В СССР любая инвалидность — физическая или психическая — обрекала человека на жизнь вне общества. Больше того, за инвалидность могли арестовать. После войны, в период с 1946 по 1949 годы, прошли облавы на «уродов» — от них «очищали» города (по одной из версий, отправляли на Соловки). Большинство из них были ветеранами войны, которые потеряли не только руки или ноги, но и дома, и семьи.

Все это сформировало новую реальность — такую, где слабость вызывала ужас, а страх, как правило, провоцировал агрессию — в качестве защиты. Общество ожесточалось, не признавая и отвергая, презирая недееспособных.

Но теперь мы видим, что люди, которые жили в этом кошмаре, все же пытались сохранить в себе что-то человеческое. И что гуманизм невозможно уничтожить. Даже несмотря на все переломы сознания. Даже несмотря на то, что еще вчера было возможно шутить и веселиться на тему увечий и болезней, которые обрекают людей на пожизненные страдания.

На днях случился скандал на радио «Маяк». Ведущие Виктория Колосова и Алексей Веселкин шутили по поводу больных муковисцидозом — заболеванием, с которым в России люди доживают в лучшем случае до совершеннолетия, а умирают медленно и мучительно. И это был не первый такой случай.

На телеканале «Дождь» не так давно был небольшой скандал, когда ведущие Ольга Шакина и Анна Монгайт «подвергали сомнению саму целесообразность и жизнеспособность социально ориентированного искусства, а также глумились над вопросами сексуальной жизни людей с инвалидностью» (из петиции телеканалу «Дождь» от родственников и активистов).

Актриса Мария Аронова совсем недавно в эфире РТР заявила, что ребенок с синдромом Дауна «может убить близкого, может родителей убить».

Скандал на «Маяке» стал лишь кульминацией.

То, что говорили ведущие, не укладывается в голове, но спасибо им за это: прецедент хорошо показал, насколько все изменилось. Есть, конечно, часть общества, которая все еще живет в страхе перед слабостью, немощностью и пытается их отрицать, высмеять, обезобразить. Но есть и другие люди — те, кто не просто умеет сочувствовать, но и делает все возможное, чтобы люди с ограниченными возможностями или с тяжелыми генетическими заболеваниями были защищены, насколько это возможно, от жизненных тягот.
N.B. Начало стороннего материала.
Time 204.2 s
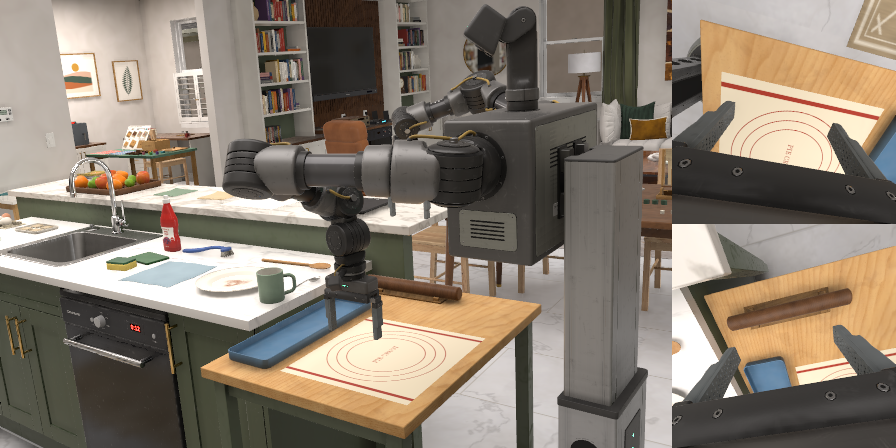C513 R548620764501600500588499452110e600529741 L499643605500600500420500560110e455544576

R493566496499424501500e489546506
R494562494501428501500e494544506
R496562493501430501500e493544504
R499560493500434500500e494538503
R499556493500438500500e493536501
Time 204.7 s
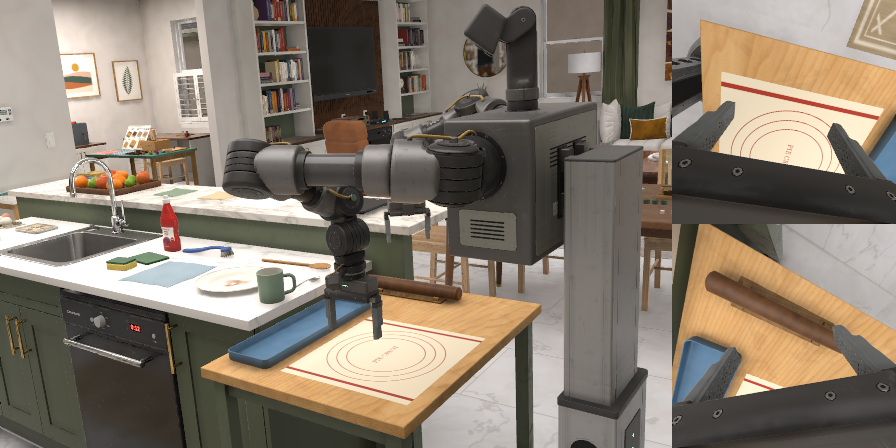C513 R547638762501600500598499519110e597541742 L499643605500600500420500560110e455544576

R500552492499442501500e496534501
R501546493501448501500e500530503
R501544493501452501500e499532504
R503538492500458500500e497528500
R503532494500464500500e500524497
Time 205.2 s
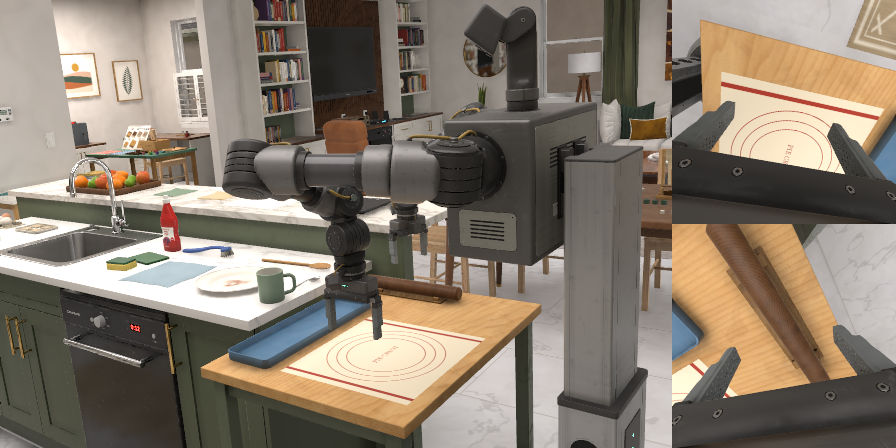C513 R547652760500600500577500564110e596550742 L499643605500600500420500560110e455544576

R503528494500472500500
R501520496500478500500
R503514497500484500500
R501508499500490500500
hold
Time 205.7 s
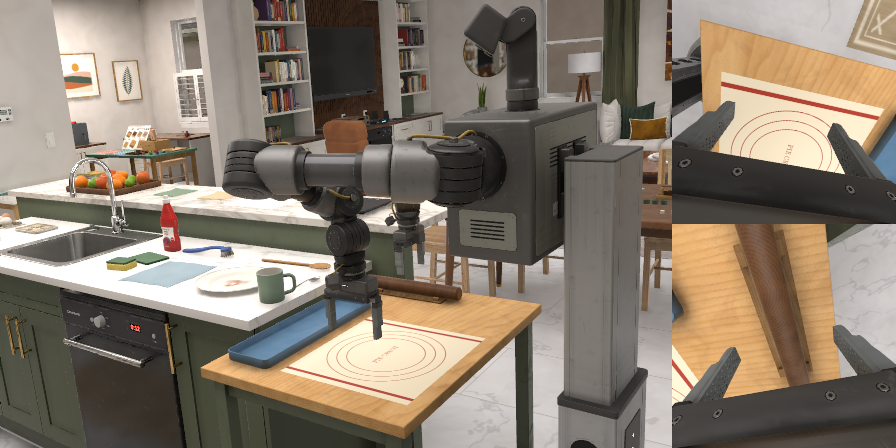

Мне запомнилось, что одним из самых распространенных страхов в СССР и постсоветской России был такой: если упадешь на улице с инфарктом, никто не подойдет. Отчасти это было основано на реальности, но подобная фобия — классическое проявление высокой тревожности, квинтэссенция базового недоверия к жизни. Не такие уж частые, но все-таки реальные подтверждения этого страха закрепляли эффект. И создавалось ощущение, что мы живем в ужасном мире, где нет места взаимной помощи и сочувствию. И в этом мире можно быть только здоровым и сильным, безупречным и прочным.

Но сейчас мы живем в новом обществе, которое не бросает отдельных людей в беде. Речь не о государстве, а о «друзьях и соседях». И конечно, пока рано говорить об обществе в целом, о принципах, но бесконечные благотворительные акции и призывы в интернете показывают, что забота о других, о слабых — почти новая норма.

Это уже не тюрьма, где каждый за себя и где даже писатель Михаил Булгаков, народный любимец, проповедовал отвратительные принципы зоны — «не верь, не бойся, не проси».

Сейчас мы скорее коммуна, где люди живут интересами других в том числе. Где можно и нужно верить, бояться и просить, потому что мы все настоящие живые люди, а не модели, созданные ученым-евгеником на основе биоандроидов. Где люди болеют, а другие им помогают — и они выздоравливают или более-менее успешно адаптируются к новой реальности.

И где нет в прямом смысле слова здоровых или больных, а есть те, кому именно сейчас нужна помощь, и те, кто может помочь.